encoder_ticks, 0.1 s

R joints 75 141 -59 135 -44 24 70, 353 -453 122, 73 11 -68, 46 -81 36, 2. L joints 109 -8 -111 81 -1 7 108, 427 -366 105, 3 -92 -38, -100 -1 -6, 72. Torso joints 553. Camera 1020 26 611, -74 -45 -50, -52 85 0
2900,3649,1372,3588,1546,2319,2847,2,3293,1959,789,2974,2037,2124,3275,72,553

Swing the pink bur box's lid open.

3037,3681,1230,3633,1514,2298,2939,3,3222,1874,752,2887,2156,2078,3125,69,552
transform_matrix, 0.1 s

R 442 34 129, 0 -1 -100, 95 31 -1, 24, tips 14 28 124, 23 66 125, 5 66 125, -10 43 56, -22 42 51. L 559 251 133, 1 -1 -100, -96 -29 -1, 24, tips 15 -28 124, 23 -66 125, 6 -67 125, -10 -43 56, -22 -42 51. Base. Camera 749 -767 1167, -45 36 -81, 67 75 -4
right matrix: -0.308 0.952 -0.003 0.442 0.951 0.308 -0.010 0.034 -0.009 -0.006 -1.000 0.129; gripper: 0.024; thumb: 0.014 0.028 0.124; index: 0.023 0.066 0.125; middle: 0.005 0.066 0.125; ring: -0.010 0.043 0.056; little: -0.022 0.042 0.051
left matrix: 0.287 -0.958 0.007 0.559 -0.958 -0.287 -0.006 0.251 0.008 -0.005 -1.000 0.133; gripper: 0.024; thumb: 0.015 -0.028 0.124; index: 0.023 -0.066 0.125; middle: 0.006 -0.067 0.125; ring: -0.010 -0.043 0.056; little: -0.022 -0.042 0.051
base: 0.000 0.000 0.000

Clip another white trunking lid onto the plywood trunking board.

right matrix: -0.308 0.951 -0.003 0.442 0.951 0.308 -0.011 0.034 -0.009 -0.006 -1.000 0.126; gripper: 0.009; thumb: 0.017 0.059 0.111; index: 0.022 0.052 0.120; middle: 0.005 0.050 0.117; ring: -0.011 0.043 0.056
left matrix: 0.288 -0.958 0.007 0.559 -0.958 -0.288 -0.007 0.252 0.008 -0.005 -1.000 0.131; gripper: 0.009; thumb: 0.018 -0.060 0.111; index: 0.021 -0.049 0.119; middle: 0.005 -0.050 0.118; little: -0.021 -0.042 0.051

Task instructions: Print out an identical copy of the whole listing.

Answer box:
encoder_ticks, 0.1 s

R joints 75 141 -59 135 -44 24 70, 353 -453 122, 73 11 -68, 46 -81 36, 2. L joints 109 -8 -111 81 -1 7 108, 427 -366 105, 3 -92 -38, -100 -1 -6, 72. Torso joints 553. Camera 1020 26 611, -74 -45 -50, -52 85 0
2900,3649,1372,3588,1546,2319,2847,2,3293,1959,789,2974,2037,2124,3275,72,553

Swing the pink bur box's lid open.

3037,3681,1230,3633,1514,2298,2939,3,3222,1874,752,2887,2156,2078,3125,69,552
transform_matrix, 0.1 s

R 442 34 129, 0 -1 -100, 95 31 -1, 24, tips 14 28 124, 23 66 125, 5 66 125, -10 43 56, -22 42 51. L 559 251 133, 1 -1 -100, -96 -29 -1, 24, tips 15 -28 124, 23 -66 125, 6 -67 125, -10 -43 56, -22 -42 51. Base. Camera 749 -767 1167, -45 36 -81, 67 75 -4
right matrix: -0.308 0.952 -0.003 0.442 0.951 0.308 -0.010 0.034 -0.009 -0.006 -1.000 0.129; gripper: 0.024; thumb: 0.014 0.028 0.124; index: 0.023 0.066 0.125; middle: 0.005 0.066 0.125; ring: -0.010 0.043 0.056; little: -0.022 0.042 0.051
left matrix: 0.287 -0.958 0.007 0.559 -0.958 -0.287 -0.006 0.251 0.008 -0.005 -1.000 0.133; gripper: 0.024; thumb: 0.015 -0.028 0.124; index: 0.023 -0.066 0.125; middle: 0.006 -0.067 0.125; ring: -0.010 -0.043 0.056; little: -0.022 -0.042 0.051
base: 0.000 0.000 0.000

Clip another white trunking lid onto the plywood trunking board.

right matrix: -0.308 0.951 -0.003 0.442 0.951 0.308 -0.011 0.034 -0.009 -0.006 -1.000 0.126; gripper: 0.009; thumb: 0.017 0.059 0.111; index: 0.022 0.052 0.120; middle: 0.005 0.050 0.117; ring: -0.011 0.043 0.056
left matrix: 0.288 -0.958 0.007 0.559 -0.958 -0.288 -0.007 0.252 0.008 -0.005 -1.000 0.131; gripper: 0.009; thumb: 0.018 -0.060 0.111; index: 0.021 -0.049 0.119; middle: 0.005 -0.050 0.118; little: -0.021 -0.042 0.051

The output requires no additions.